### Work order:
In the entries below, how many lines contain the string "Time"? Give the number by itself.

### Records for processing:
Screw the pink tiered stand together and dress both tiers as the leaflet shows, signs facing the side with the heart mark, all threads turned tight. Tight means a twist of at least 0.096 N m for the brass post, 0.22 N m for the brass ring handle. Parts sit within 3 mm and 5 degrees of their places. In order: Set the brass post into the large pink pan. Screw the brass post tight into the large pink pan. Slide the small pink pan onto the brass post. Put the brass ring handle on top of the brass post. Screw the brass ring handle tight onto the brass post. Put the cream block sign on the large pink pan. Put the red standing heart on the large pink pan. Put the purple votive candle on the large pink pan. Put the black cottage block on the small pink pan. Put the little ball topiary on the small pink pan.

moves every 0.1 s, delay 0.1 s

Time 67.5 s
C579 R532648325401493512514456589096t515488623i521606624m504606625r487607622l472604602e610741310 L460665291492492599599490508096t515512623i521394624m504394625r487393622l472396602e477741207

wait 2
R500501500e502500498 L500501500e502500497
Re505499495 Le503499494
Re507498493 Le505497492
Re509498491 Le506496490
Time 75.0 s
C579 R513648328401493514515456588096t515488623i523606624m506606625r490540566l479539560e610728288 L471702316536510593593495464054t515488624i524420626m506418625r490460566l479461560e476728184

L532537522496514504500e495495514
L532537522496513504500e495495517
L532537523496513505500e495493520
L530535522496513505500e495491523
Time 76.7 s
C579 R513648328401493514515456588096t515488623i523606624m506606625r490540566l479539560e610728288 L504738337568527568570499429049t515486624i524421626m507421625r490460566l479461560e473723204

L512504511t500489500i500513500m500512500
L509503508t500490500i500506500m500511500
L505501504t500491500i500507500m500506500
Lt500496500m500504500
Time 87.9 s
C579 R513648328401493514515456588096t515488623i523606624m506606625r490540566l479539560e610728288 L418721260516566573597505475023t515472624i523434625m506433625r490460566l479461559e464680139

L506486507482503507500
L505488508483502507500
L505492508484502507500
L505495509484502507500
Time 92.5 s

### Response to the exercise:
5